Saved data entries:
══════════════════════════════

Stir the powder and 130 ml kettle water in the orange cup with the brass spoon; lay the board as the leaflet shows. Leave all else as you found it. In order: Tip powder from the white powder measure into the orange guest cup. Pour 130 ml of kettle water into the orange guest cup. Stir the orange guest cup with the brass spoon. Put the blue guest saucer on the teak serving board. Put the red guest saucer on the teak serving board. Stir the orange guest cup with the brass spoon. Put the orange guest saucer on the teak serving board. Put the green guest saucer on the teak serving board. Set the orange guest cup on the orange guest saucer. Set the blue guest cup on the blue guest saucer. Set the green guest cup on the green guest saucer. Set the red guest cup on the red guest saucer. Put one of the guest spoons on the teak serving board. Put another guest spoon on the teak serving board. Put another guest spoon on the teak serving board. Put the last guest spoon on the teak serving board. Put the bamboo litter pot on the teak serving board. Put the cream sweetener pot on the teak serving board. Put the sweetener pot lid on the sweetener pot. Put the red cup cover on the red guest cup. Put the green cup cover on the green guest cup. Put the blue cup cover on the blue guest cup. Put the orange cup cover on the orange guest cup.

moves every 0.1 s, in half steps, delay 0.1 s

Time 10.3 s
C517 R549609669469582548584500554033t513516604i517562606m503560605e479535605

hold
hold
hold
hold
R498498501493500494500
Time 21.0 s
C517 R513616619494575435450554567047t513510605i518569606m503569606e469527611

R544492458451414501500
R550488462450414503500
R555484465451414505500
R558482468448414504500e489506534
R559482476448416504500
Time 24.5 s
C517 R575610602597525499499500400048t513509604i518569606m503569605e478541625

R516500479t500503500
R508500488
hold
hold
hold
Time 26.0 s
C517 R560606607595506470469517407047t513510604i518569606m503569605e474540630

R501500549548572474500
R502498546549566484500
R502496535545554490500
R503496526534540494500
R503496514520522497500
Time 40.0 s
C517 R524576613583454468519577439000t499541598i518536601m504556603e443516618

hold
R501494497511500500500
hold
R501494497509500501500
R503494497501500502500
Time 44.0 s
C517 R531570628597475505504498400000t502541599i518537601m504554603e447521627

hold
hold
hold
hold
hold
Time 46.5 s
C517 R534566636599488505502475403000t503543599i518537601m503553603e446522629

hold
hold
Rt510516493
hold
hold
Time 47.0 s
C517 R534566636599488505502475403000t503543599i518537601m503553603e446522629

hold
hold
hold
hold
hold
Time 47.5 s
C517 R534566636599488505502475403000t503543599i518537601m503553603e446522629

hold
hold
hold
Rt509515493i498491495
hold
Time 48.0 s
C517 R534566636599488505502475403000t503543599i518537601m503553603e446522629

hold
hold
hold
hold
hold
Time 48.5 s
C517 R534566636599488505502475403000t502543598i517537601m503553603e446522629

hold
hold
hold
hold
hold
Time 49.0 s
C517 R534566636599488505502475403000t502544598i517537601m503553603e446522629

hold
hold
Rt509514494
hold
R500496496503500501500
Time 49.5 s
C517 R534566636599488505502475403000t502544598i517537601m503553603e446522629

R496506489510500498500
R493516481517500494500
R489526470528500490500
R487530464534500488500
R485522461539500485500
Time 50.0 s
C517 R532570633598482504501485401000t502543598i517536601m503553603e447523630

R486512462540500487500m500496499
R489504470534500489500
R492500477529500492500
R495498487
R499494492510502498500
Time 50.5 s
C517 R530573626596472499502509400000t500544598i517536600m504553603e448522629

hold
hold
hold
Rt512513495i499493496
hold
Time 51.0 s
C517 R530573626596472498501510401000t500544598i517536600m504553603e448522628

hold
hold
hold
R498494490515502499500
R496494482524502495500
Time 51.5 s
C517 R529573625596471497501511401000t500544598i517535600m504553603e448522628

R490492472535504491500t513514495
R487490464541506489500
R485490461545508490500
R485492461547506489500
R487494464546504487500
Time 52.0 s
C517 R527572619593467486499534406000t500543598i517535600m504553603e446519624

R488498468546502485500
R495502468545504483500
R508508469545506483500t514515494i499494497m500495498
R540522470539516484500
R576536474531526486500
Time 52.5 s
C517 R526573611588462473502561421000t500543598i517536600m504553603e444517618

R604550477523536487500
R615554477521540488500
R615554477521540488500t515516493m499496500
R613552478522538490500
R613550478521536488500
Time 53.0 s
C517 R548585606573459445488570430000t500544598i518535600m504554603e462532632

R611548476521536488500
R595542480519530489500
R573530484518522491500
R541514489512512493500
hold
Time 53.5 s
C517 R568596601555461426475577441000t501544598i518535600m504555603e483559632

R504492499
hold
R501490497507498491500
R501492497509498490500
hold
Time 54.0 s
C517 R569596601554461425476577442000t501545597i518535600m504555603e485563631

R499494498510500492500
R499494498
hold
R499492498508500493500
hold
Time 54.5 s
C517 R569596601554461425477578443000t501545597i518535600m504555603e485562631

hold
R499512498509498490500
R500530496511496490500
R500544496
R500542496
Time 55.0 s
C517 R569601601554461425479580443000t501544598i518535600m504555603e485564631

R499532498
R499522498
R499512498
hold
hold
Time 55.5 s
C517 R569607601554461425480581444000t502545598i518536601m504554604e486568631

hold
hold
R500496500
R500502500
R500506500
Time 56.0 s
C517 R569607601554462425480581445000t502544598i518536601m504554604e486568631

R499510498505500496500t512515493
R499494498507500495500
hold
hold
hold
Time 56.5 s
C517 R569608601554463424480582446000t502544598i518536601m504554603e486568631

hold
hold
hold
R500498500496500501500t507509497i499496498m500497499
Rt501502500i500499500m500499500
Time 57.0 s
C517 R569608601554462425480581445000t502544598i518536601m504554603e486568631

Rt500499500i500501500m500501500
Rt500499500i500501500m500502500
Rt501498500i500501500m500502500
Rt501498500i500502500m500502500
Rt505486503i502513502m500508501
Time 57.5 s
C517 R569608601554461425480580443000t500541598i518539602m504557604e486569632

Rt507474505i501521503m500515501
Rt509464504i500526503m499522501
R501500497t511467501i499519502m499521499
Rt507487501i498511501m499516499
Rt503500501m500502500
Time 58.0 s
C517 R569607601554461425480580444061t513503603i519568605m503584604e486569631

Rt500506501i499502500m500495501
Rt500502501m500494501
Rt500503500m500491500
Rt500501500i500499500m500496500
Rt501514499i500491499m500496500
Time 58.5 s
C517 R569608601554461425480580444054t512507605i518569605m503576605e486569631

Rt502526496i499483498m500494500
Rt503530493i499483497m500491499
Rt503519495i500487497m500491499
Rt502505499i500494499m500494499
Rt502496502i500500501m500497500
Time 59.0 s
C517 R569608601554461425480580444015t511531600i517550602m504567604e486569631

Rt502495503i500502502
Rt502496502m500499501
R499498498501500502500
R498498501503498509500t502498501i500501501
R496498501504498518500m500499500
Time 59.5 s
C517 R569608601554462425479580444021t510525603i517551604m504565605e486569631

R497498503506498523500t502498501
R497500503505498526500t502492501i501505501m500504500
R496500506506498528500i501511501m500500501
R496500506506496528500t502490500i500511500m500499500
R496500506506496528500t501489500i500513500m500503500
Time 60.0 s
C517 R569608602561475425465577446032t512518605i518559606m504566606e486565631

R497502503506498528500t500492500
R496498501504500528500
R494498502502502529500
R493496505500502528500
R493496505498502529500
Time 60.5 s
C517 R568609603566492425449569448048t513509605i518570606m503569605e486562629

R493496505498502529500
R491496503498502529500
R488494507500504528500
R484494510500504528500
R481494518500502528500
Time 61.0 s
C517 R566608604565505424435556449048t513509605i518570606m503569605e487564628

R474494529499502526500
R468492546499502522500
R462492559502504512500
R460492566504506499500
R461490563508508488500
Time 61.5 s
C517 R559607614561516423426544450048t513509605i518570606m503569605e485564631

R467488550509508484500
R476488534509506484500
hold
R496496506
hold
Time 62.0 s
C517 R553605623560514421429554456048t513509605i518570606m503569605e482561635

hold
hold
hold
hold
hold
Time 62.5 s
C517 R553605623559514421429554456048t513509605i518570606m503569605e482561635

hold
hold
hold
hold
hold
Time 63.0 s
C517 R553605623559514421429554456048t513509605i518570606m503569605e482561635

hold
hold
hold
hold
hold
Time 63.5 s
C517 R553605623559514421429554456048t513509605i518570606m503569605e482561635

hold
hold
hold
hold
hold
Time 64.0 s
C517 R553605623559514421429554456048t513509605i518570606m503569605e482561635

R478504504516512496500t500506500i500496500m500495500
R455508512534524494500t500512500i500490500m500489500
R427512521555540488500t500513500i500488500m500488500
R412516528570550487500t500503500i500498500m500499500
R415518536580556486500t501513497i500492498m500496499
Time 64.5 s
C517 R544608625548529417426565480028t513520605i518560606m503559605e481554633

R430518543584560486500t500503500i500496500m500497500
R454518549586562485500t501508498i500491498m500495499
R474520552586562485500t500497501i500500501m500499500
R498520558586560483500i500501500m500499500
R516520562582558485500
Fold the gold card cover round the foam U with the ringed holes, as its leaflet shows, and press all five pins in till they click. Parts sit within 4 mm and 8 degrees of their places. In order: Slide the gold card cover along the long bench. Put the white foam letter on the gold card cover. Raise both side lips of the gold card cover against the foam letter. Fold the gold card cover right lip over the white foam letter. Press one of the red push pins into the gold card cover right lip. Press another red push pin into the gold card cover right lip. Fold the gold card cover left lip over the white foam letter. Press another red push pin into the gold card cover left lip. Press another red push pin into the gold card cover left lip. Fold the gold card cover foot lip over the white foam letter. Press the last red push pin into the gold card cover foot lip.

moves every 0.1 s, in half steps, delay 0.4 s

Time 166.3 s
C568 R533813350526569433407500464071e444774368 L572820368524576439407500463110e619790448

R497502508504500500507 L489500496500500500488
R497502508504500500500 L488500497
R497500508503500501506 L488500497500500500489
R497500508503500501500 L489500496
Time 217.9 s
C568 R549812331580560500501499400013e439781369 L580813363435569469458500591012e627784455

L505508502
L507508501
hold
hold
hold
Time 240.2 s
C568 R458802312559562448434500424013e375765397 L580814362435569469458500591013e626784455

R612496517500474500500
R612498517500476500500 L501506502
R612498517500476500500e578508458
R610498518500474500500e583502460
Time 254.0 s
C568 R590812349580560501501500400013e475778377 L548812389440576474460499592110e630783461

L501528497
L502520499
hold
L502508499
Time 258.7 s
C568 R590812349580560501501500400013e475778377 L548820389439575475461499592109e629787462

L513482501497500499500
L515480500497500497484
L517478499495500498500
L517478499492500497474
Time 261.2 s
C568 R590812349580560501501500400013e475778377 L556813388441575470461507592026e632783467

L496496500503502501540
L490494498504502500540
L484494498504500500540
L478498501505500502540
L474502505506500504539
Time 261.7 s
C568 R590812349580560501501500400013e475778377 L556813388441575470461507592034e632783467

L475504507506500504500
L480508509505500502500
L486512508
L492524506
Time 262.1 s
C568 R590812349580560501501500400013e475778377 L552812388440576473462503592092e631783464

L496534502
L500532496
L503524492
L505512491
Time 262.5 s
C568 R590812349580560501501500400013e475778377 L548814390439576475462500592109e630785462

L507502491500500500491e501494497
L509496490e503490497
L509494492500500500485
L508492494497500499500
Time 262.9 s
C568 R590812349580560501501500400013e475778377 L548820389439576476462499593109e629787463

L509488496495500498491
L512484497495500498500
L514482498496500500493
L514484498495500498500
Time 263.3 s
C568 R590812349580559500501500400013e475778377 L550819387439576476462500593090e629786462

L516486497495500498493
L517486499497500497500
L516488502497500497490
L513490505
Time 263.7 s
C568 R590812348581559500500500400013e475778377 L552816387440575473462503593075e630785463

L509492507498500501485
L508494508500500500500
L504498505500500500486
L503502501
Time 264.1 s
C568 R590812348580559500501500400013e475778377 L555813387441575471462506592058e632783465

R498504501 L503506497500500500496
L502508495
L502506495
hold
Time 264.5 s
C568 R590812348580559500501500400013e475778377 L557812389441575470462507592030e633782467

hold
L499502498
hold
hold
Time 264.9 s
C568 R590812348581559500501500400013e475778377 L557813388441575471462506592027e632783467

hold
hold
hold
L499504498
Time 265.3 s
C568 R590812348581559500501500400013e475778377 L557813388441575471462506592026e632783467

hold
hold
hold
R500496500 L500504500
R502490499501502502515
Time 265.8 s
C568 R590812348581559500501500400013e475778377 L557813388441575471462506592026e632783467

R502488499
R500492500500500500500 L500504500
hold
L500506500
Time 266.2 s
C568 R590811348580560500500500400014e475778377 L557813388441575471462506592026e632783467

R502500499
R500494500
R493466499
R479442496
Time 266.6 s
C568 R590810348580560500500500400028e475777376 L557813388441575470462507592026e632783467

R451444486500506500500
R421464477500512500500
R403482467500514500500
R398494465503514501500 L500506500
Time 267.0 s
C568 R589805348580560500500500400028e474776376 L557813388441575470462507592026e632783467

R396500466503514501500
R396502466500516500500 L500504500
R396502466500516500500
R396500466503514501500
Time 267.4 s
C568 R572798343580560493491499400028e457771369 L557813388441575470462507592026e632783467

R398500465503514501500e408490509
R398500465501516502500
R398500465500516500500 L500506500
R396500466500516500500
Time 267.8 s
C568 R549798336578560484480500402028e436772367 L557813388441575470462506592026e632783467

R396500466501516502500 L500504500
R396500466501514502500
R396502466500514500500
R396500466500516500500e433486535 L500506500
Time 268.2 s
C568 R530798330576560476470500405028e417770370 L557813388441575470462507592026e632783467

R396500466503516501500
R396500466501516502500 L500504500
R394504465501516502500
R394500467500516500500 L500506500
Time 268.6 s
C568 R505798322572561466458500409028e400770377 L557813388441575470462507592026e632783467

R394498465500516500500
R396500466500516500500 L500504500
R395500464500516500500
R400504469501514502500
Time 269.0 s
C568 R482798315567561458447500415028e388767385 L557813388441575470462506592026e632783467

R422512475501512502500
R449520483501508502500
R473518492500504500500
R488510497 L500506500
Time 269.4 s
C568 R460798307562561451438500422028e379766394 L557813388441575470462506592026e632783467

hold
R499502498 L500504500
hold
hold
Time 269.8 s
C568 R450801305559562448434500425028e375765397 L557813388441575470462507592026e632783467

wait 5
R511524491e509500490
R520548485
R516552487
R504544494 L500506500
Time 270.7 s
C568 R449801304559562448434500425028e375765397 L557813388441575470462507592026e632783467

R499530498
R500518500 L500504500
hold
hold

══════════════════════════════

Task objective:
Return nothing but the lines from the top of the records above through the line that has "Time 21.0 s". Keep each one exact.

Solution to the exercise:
Stir the powder and 130 ml kettle water in the orange cup with the brass spoon; lay the board as the leaflet shows. Leave all else as you found it. In order: Tip powder from the white powder measure into the orange guest cup. Pour 130 ml of kettle water into the orange guest cup. Stir the orange guest cup with the brass spoon. Put the blue guest saucer on the teak serving board. Put the red guest saucer on the teak serving board. Stir the orange guest cup with the brass spoon. Put the orange guest saucer on the teak serving board. Put the green guest saucer on the teak serving board. Set the orange guest cup on the orange guest saucer. Set the blue guest cup on the blue guest saucer. Set the green guest cup on the green guest saucer. Set the red guest cup on the red guest saucer. Put one of the guest spoons on the teak serving board. Put another guest spoon on the teak serving board. Put another guest spoon on the teak serving board. Put the last guest spoon on the teak serving board. Put the bamboo litter pot on the teak serving board. Put the cream sweetener pot on the teak serving board. Put the sweetener pot lid on the sweetener pot. Put the red cup cover on the red guest cup. Put the green cup cover on the green guest cup. Put the blue cup cover on the blue guest cup. Put the orange cup cover on the orange guest cup.

moves every 0.1 s, in half steps, delay 0.1 s

Time 10.3 s
C517 R549609669469582548584500554033t513516604i517562606m503560605e479535605

hold
hold
hold
hold
R498498501493500494500
Time 21.0 s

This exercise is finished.